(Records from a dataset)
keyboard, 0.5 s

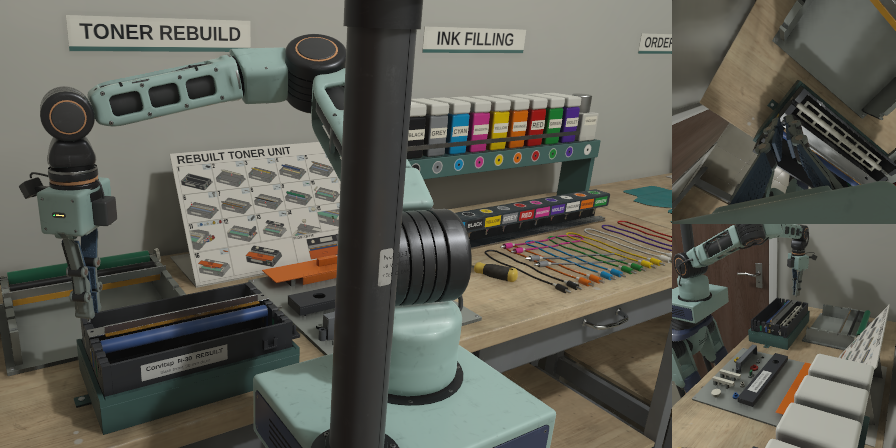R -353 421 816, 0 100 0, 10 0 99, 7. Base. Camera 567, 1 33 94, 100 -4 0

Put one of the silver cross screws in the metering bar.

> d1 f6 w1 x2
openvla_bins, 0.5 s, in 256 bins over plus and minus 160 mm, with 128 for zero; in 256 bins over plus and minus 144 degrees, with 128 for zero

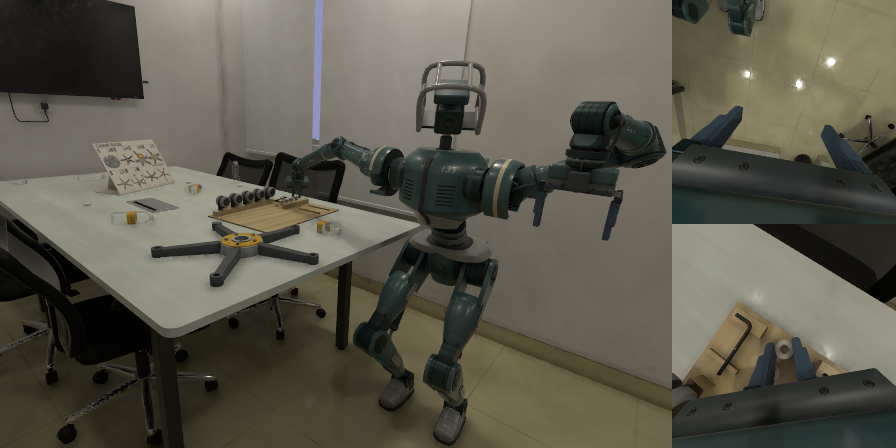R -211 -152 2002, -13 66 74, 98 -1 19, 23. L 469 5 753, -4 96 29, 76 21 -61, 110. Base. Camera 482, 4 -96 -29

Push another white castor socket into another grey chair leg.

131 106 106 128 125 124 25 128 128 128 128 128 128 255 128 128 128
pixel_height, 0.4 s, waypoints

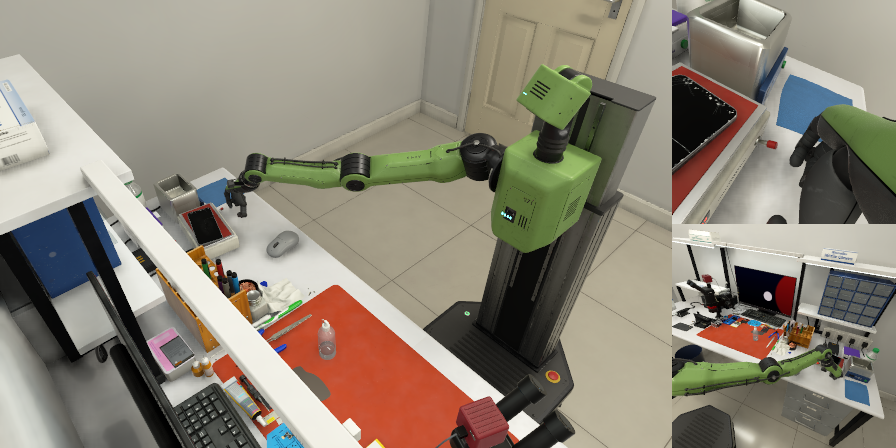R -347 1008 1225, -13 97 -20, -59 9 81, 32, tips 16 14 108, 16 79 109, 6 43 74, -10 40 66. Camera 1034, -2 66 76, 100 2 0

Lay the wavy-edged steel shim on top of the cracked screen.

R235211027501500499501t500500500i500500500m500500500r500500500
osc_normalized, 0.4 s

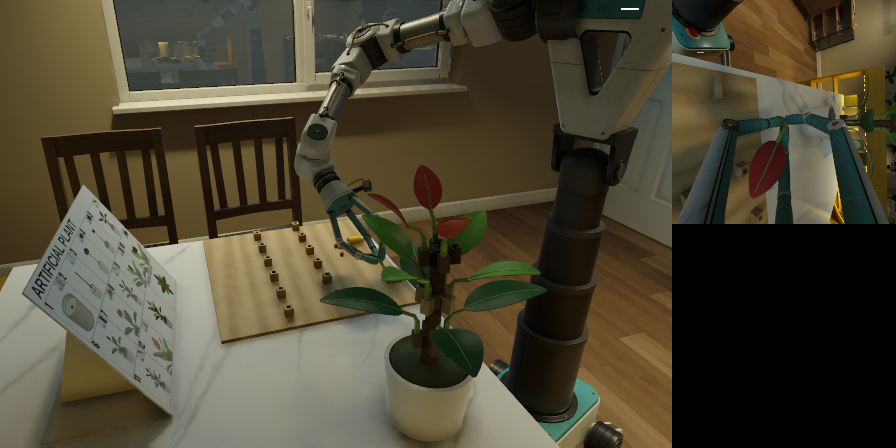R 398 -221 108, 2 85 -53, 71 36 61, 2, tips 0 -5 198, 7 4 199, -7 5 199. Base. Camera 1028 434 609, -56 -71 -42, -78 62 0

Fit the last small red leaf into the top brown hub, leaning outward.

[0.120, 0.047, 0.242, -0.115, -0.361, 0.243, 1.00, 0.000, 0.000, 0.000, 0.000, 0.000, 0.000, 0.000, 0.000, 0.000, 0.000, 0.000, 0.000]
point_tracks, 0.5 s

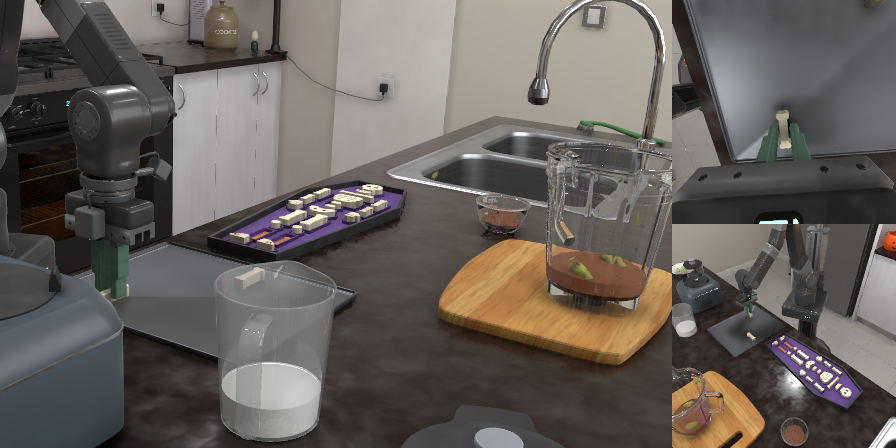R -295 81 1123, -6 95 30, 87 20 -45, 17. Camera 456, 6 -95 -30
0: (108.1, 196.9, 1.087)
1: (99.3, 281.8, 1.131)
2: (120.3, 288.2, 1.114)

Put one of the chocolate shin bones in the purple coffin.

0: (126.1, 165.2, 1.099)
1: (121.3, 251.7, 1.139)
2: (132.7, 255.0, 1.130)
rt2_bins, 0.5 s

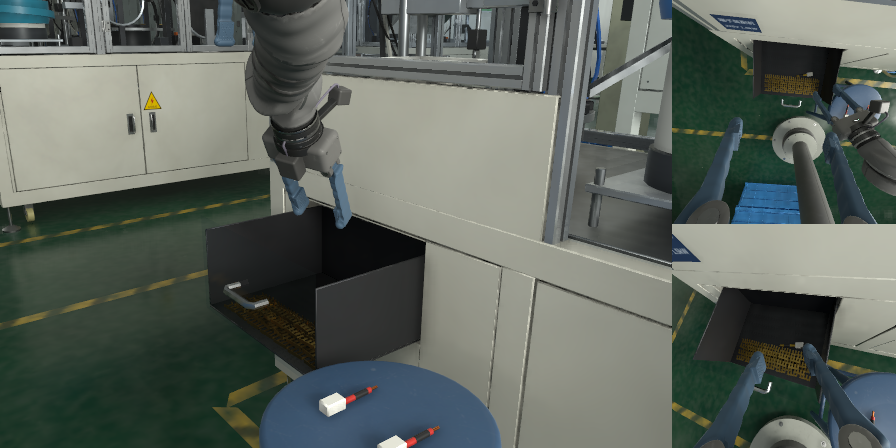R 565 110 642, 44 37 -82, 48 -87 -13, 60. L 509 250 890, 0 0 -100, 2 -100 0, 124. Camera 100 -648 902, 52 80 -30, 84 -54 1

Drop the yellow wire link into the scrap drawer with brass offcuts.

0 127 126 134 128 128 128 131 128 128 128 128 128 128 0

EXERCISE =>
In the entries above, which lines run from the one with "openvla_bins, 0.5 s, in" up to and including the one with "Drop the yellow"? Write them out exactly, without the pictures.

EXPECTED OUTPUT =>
openvla_bins, 0.5 s, in 256 bins over plus and minus 160 mm, with 128 for zero; in 256 bins over plus and minus 144 degrees, with 128 for zero

R -211 -152 2002, -13 66 74, 98 -1 19, 23. L 469 5 753, -4 96 29, 76 21 -61, 110. Base. Camera 482, 4 -96 -29

Push another white castor socket into another grey chair leg.

131 106 106 128 125 124 25 128 128 128 128 128 128 255 128 128 128
pixel_height, 0.4 s, waypoints

R -347 1008 1225, -13 97 -20, -59 9 81, 32, tips 16 14 108, 16 79 109, 6 43 74, -10 40 66. Camera 1034, -2 66 76, 100 2 0

Lay the wavy-edged steel shim on top of the cracked screen.

R235211027501500499501t500500500i500500500m500500500r500500500
osc_normalized, 0.4 s

R 398 -221 108, 2 85 -53, 71 36 61, 2, tips 0 -5 198, 7 4 199, -7 5 199. Base. Camera 1028 434 609, -56 -71 -42, -78 62 0

Fit the last small red leaf into the top brown hub, leaning outward.

[0.120, 0.047, 0.242, -0.115, -0.361, 0.243, 1.00, 0.000, 0.000, 0.000, 0.000, 0.000, 0.000, 0.000, 0.000, 0.000, 0.000, 0.000, 0.000]
point_tracks, 0.5 s

R -295 81 1123, -6 95 30, 87 20 -45, 17. Camera 456, 6 -95 -30
0: (108.1, 196.9, 1.087)
1: (99.3, 281.8, 1.131)
2: (120.3, 288.2, 1.114)

Put one of the chocolate shin bones in the purple coffin.

0: (126.1, 165.2, 1.099)
1: (121.3, 251.7, 1.139)
2: (132.7, 255.0, 1.130)
rt2_bins, 0.5 s

R 565 110 642, 44 37 -82, 48 -87 -13, 60. L 509 250 890, 0 0 -100, 2 -100 0, 124. Camera 100 -648 902, 52 80 -30, 84 -54 1

Drop the yellow wire link into the scrap drawer with brass offcuts.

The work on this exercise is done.